Null coallescing and pattern matching

The first action I'll be talking about is ConvertIfToNullCoalescing action.
//This action takes this:
object x = Foo();
if (x == null) x = Bar();

//And replaces it by this:
object x = Foo() ?? Bar();
This is a very simple action - similar to the stuff I wrote last week.
What changes this time is the heavy use of pattern matching.

With pattern matching, it's possible to define a certain pattern (e.g. if (someExpression) doSomething();) and check if a node matches that pattern. For instance, the pattern if (<Any>) { <Any> } recognizes if (true) { return 0; }, but not while (true) {} nor if (true) return 0;.
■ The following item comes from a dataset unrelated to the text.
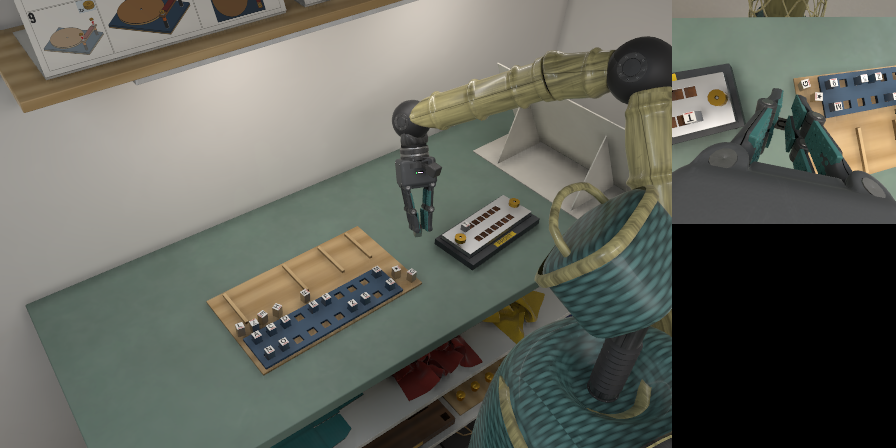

It's also possible to have named nodes. With named names, it's possible to know what matched certain parts of the pattern. For instance, using pattern if (<condition> = <Any>) {} to match if (true) {}, named nodes tell us that the condition is true.
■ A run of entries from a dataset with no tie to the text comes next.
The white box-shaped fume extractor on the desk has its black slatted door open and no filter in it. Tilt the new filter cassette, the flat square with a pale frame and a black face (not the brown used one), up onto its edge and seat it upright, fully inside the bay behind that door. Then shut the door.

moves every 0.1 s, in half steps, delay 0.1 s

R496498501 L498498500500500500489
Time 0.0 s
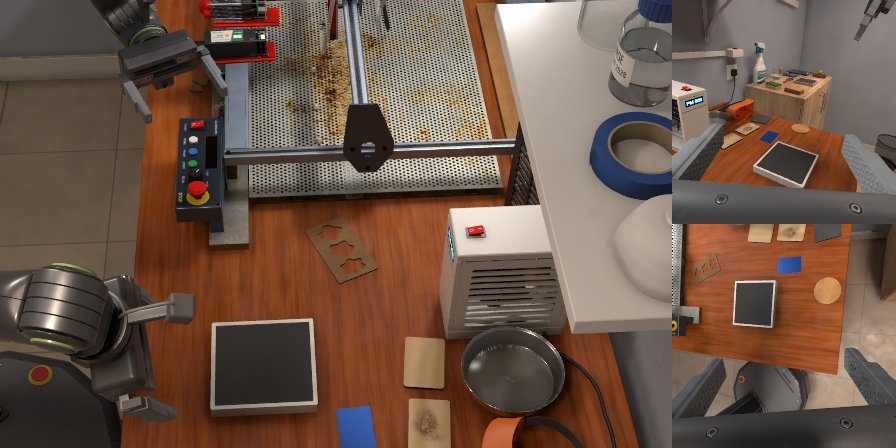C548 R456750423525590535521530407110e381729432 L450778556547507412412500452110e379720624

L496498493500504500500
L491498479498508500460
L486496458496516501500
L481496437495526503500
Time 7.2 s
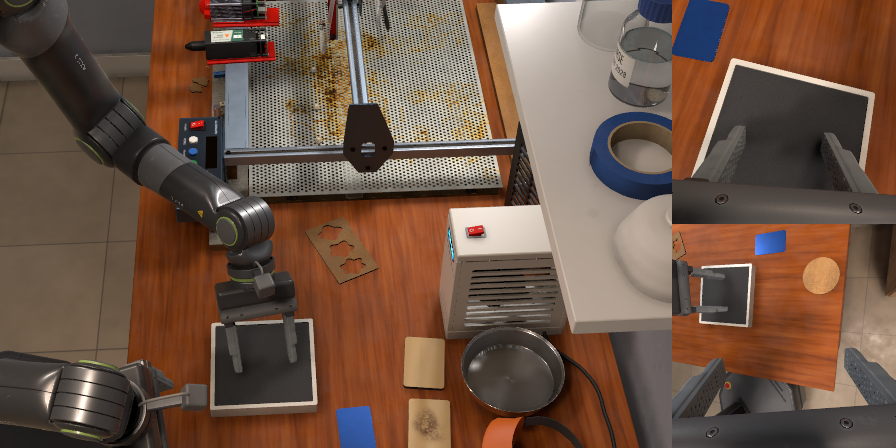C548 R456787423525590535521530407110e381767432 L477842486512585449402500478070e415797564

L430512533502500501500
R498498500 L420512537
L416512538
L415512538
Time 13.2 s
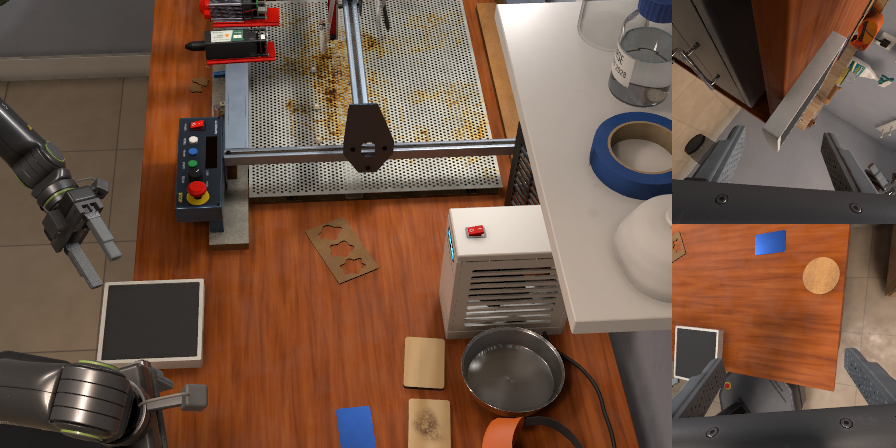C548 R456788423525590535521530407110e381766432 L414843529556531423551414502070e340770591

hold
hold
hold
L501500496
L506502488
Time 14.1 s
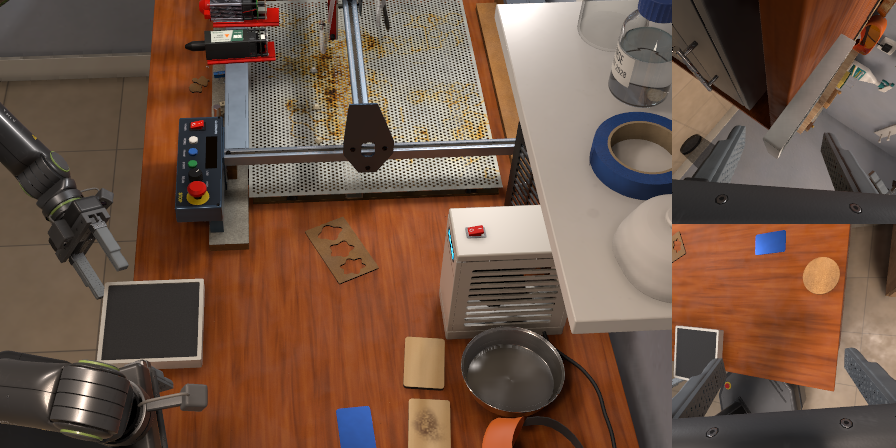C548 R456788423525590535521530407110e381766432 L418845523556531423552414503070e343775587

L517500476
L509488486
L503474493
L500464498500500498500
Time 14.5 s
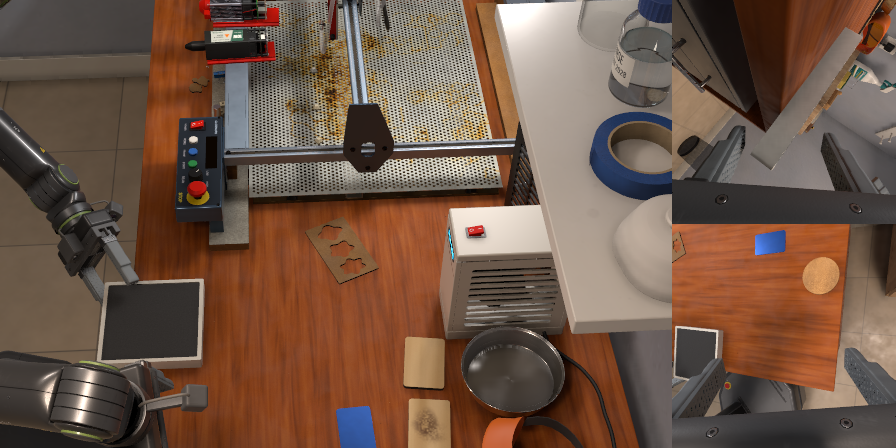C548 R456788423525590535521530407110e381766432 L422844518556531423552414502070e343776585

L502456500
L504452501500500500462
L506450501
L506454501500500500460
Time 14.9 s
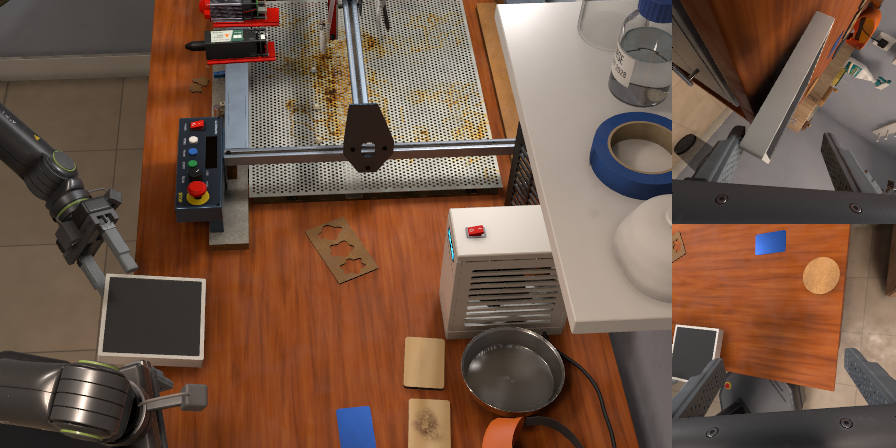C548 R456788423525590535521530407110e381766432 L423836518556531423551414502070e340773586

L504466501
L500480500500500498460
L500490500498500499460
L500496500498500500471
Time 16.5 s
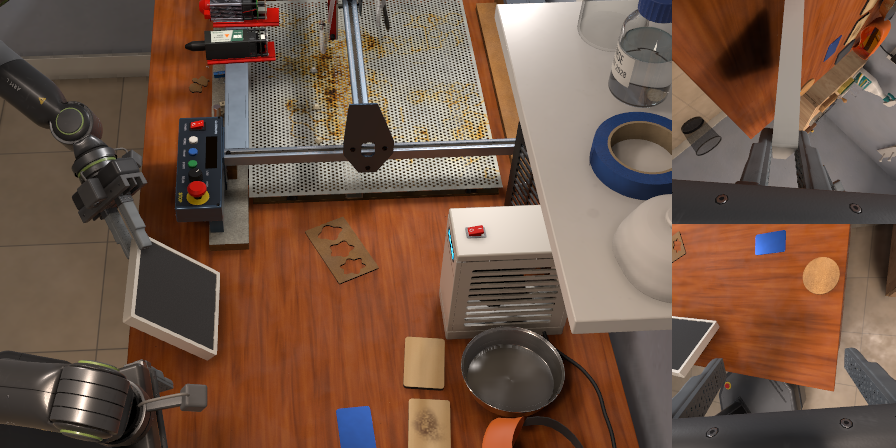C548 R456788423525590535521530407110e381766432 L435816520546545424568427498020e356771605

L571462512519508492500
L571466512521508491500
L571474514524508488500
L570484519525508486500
Of course, this is a very simple example. Pattern matching gets more useful in more complex cases.
Also, note that patterns are created as normal C# objects - the string representation I used above was merely intended as an example.

Dispose and IDisposable

Another simple action I did was search for types with a void Dispose() method that didn't implement IDisposable. This issue detects and fixes the problem for classes, though it is disabled for interfaces.
public class Test
{
    public void Dispose() {}
}
//Is converted to
public class Test : System.IDisposable
{
    public void Dispose() {}
}
The issue is disabled for interfaces. I initially implemented that feature but ultimately decided to remove it due to a problematic edge case with explicit implementation:
interface IA {
    void Dispose();
}
class B : IA {
    void IA.Dispose() {}
}
//Let's say the action converted this to:
interface IA : System.IDisposable
{
}
class B : IA {
    void IA.Dispose() {} //ERROR here
}
The only way for this action to be effective for explicit interfaces would be to use a global operations, and I only figured out how to do this effectively on Sunday. More on global operations later.

LINQ Query and LINQ Fluent

One of the best features of .NET and C# is LINQ.
LINQ brings a declarative/functional taste to C# and greatly improves the readability of list operations - like SQL but better.
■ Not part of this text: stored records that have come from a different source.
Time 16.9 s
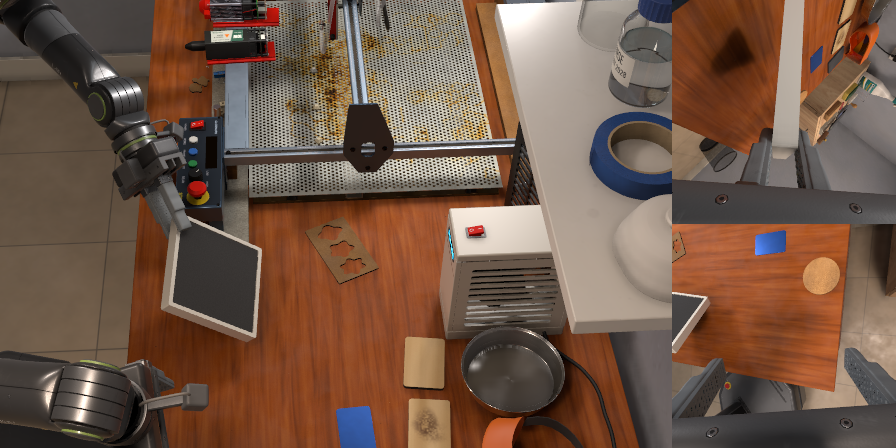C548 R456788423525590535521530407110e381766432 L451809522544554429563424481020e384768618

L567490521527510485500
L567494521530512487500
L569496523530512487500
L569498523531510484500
There are many ways to use LINQ in C#.
  1. One could use the methods of System.Linq.Enumerable, such as Enumerable.Where(myEnumerable, SomeFunction). This could be acceptable if there was no better way of doing things -- which there is;
  2. Use those same methods from Enumerable but in a different way. Those are extension methods and, therefore, can be used as myEnumerable.Where(SomeFunction). This is much better than the first option, especially because it's a Fluent Interface and therefore method calls can be chained -- myEnumerable.Where(Foo).Select(Bar)
  3. The last option is the query syntax. Instead of using the method calls, the programmer can use special syntax designed specifically for this purpose. More on this later
Query syntax is translated by the C# compiler to fluent syntax.
var seq = from item in myEnumerable
          where Foo(item)
          select Bar(item);

//Is converted to:
var seq = myEnumerable.Where(item => Foo(item)).Select(item => Bar(item));
Because query syntax is blindly converted to method calls, it can be used for a lot more than just Enumerables. Anything with the correct methods (e.g. Where and Select) can be used with query syntax, it doesn't need to be an extension method - a normal instance method works just fine.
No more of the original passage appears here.